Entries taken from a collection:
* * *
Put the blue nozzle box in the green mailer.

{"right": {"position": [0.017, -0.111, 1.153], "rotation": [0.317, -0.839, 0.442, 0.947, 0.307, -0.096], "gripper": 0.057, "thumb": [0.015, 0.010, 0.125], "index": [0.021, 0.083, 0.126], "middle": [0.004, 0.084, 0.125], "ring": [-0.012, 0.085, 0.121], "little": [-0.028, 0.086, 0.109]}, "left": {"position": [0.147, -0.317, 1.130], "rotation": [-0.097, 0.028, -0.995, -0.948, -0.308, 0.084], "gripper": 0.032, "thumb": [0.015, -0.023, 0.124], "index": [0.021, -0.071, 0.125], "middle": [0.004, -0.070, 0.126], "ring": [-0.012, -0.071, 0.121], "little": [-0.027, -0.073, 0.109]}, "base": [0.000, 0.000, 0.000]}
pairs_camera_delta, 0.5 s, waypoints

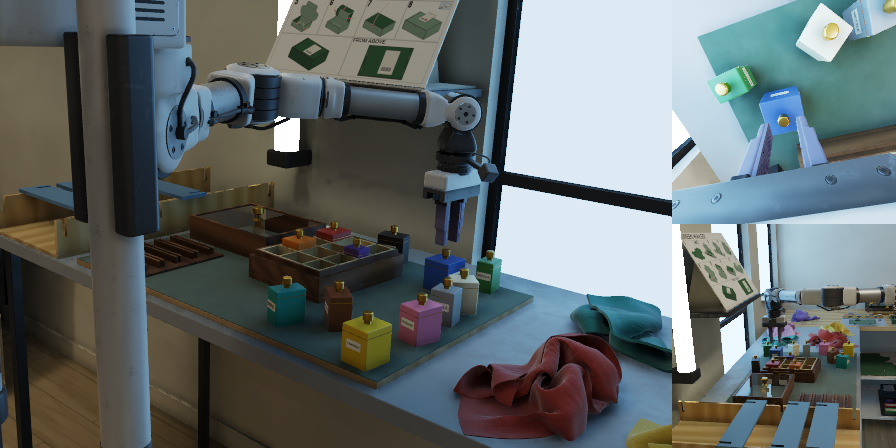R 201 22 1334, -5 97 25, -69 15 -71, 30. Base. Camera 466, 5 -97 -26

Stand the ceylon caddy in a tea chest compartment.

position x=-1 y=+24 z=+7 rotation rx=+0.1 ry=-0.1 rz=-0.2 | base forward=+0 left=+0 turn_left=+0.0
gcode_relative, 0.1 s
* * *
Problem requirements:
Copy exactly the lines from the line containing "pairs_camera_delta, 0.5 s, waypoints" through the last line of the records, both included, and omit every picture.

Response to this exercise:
pairs_camera_delta, 0.5 s, waypoints

R 201 22 1334, -5 97 25, -69 15 -71, 30. Base. Camera 466, 5 -97 -26

Stand the ceylon caddy in a tea chest compartment.

position x=-1 y=+24 z=+7 rotation rx=+0.1 ry=-0.1 rz=-0.2 | base forward=+0 left=+0 turn_left=+0.0
gcode_relative, 0.1 s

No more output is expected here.